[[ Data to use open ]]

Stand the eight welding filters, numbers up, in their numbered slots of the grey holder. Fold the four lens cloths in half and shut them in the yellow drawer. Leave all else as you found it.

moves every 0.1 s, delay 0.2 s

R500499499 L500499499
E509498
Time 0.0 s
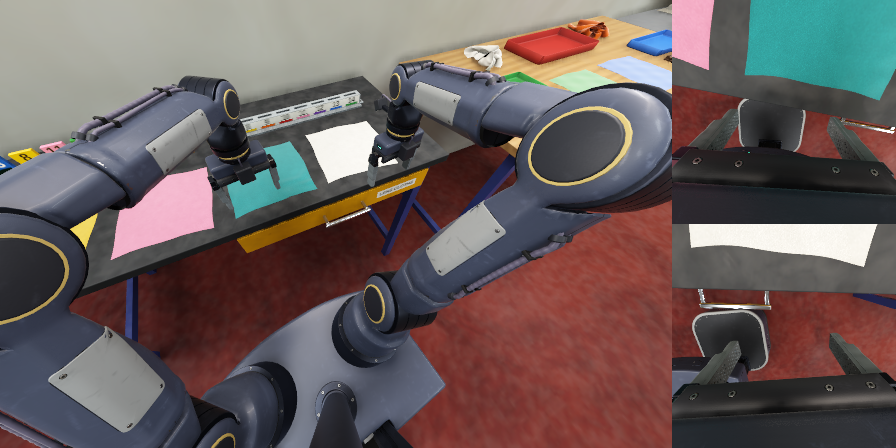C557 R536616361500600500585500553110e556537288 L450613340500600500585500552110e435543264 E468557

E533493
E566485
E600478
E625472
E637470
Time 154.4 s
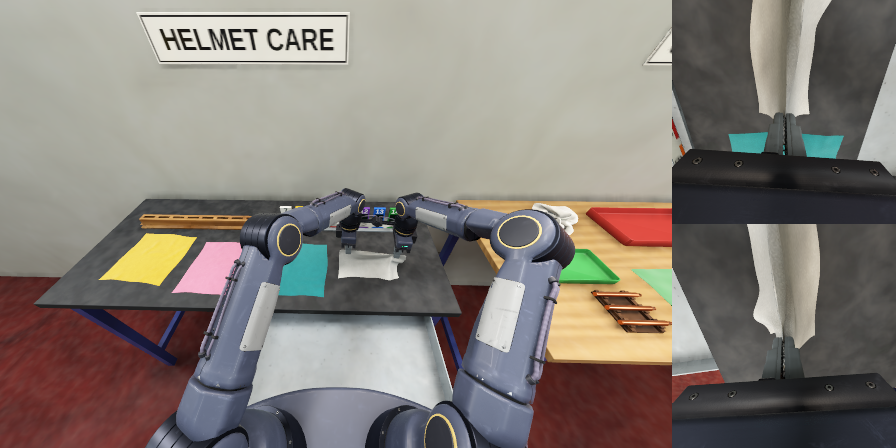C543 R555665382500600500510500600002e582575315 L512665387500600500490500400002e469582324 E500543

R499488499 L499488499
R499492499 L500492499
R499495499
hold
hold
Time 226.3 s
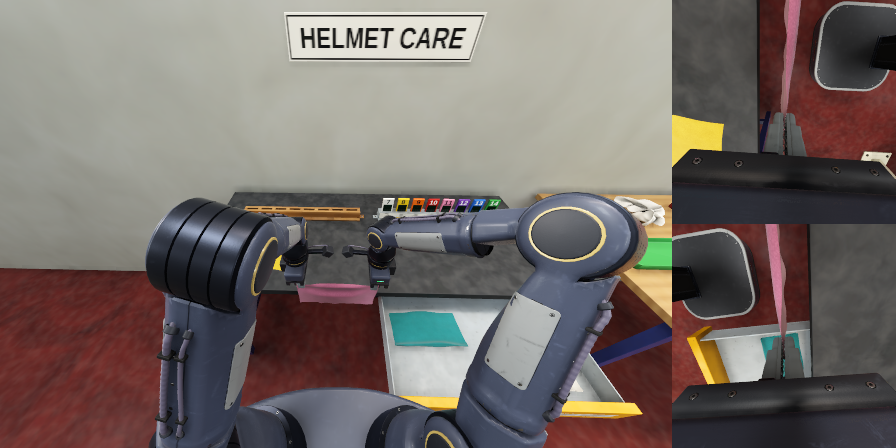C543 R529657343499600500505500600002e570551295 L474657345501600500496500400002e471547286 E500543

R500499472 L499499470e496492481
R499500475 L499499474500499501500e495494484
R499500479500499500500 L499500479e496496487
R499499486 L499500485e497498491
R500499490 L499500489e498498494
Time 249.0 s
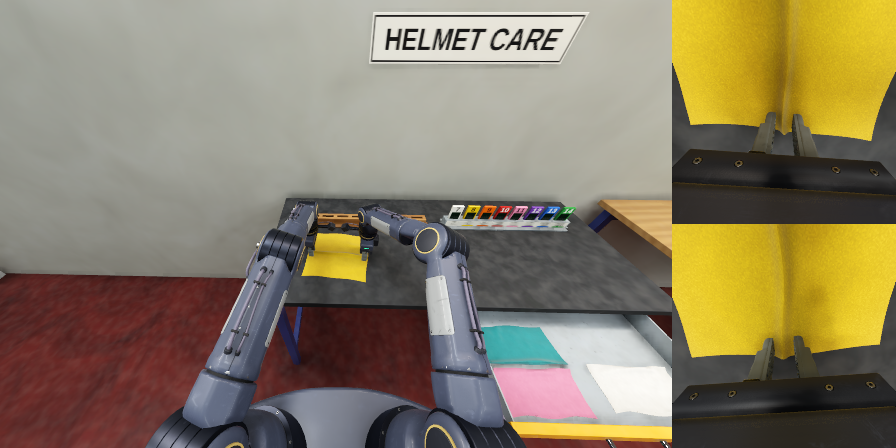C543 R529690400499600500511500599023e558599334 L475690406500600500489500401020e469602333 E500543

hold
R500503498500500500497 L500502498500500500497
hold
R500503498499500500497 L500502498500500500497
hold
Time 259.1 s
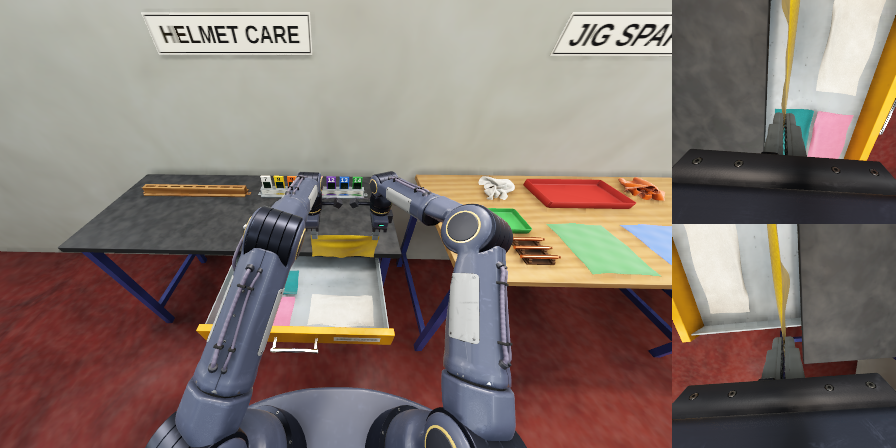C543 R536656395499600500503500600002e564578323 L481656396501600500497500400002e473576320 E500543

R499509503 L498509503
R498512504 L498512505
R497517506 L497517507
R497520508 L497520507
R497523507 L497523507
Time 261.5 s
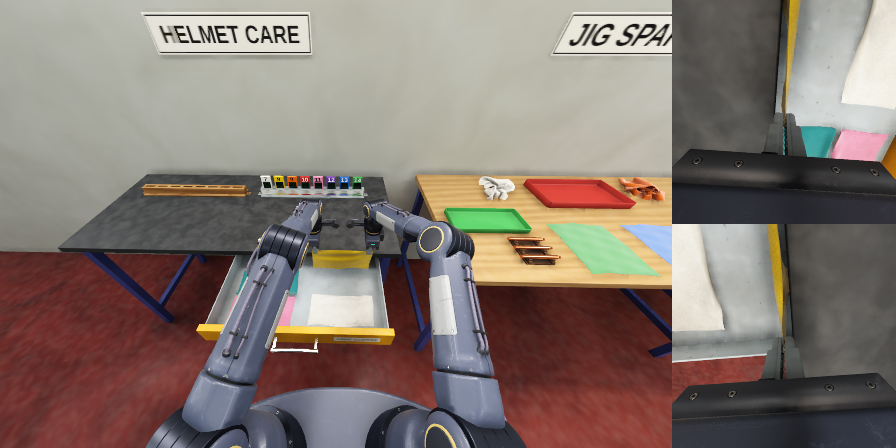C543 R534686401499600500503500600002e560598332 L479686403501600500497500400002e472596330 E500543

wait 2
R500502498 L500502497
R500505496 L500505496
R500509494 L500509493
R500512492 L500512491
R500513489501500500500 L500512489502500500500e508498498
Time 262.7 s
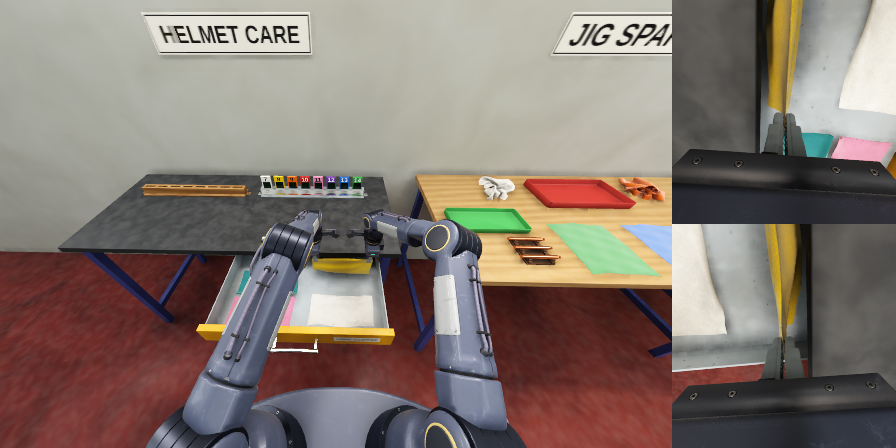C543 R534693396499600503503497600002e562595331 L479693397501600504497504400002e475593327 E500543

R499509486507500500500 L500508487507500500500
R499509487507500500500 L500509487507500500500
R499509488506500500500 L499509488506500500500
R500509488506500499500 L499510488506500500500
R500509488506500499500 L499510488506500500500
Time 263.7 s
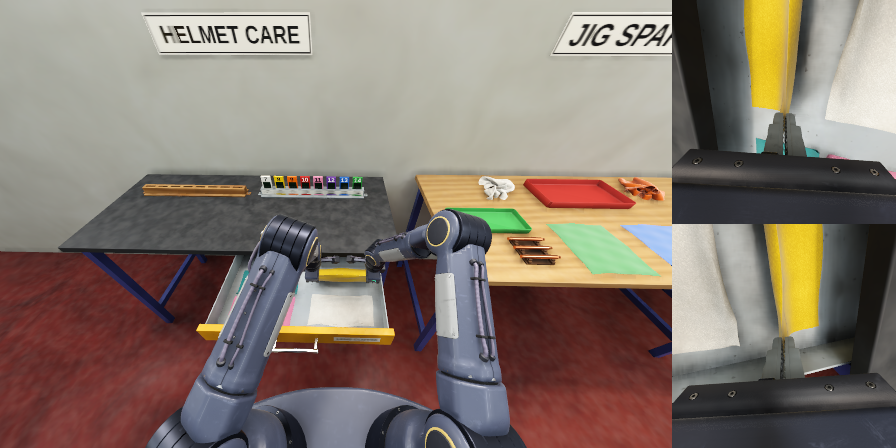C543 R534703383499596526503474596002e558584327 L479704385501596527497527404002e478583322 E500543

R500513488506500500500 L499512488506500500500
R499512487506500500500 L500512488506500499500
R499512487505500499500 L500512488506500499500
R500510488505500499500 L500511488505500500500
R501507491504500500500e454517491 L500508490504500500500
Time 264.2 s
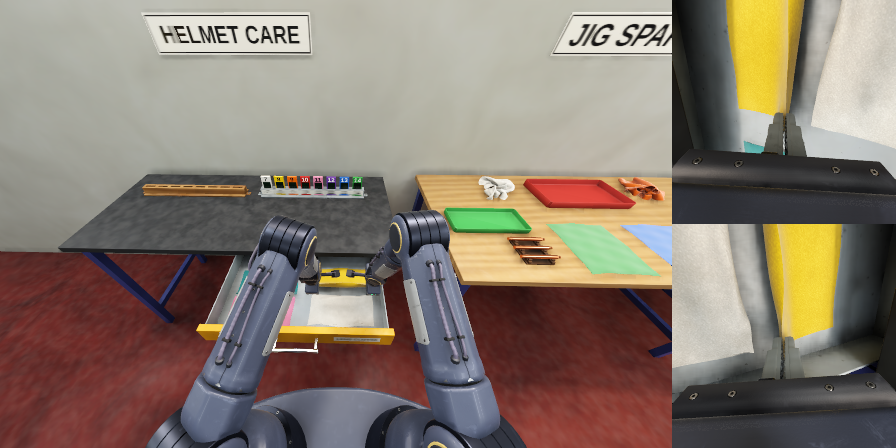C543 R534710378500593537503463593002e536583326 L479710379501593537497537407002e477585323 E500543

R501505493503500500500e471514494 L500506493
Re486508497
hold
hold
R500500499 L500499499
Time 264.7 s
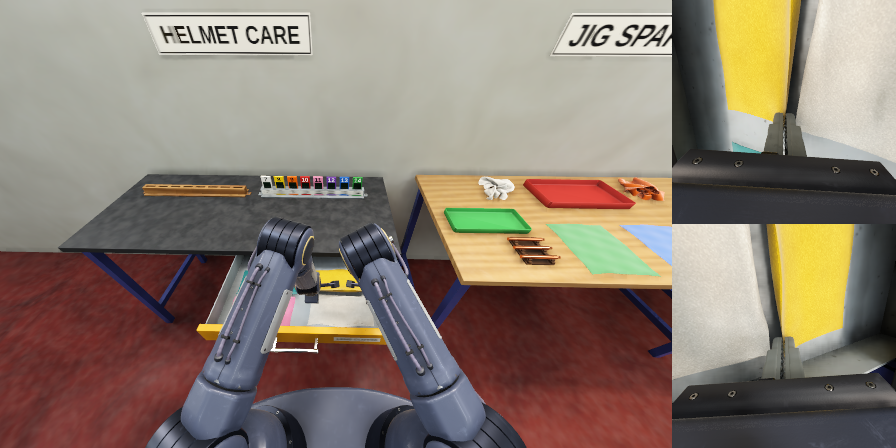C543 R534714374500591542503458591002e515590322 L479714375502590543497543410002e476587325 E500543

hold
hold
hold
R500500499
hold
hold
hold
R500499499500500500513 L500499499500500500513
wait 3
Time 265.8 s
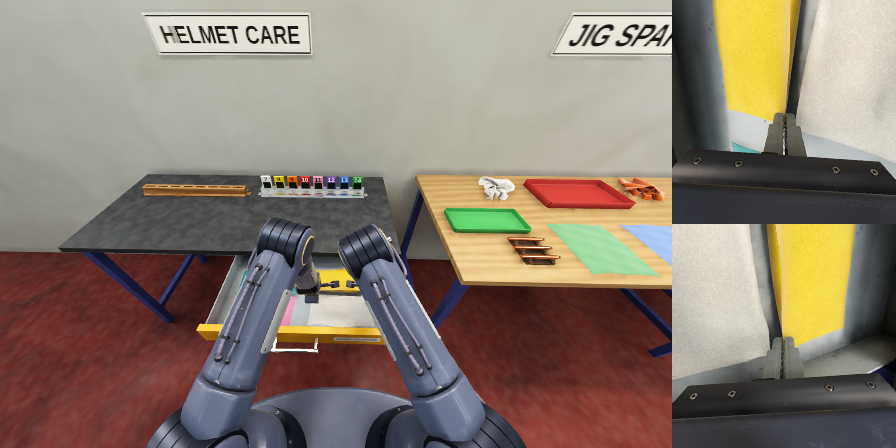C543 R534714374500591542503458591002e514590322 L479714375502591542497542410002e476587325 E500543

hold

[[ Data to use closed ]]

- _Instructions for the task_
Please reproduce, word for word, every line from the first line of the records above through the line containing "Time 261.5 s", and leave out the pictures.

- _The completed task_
Stand the eight welding filters, numbers up, in their numbered slots of the grey holder. Fold the four lens cloths in half and shut them in the yellow drawer. Leave all else as you found it.

moves every 0.1 s, delay 0.2 s

R500499499 L500499499
E509498
Time 0.0 s
C557 R536616361500600500585500553110e556537288 L450613340500600500585500552110e435543264 E468557

E533493
E566485
E600478
E625472
E637470
Time 154.4 s
C543 R555665382500600500510500600002e582575315 L512665387500600500490500400002e469582324 E500543

R499488499 L499488499
R499492499 L500492499
R499495499
hold
hold
Time 226.3 s
C543 R529657343499600500505500600002e570551295 L474657345501600500496500400002e471547286 E500543

R500499472 L499499470e496492481
R499500475 L499499474500499501500e495494484
R499500479500499500500 L499500479e496496487
R499499486 L499500485e497498491
R500499490 L499500489e498498494
Time 249.0 s
C543 R529690400499600500511500599023e558599334 L475690406500600500489500401020e469602333 E500543

hold
R500503498500500500497 L500502498500500500497
hold
R500503498499500500497 L500502498500500500497
hold
Time 259.1 s
C543 R536656395499600500503500600002e564578323 L481656396501600500497500400002e473576320 E500543

R499509503 L498509503
R498512504 L498512505
R497517506 L497517507
R497520508 L497520507
R497523507 L497523507
Time 261.5 s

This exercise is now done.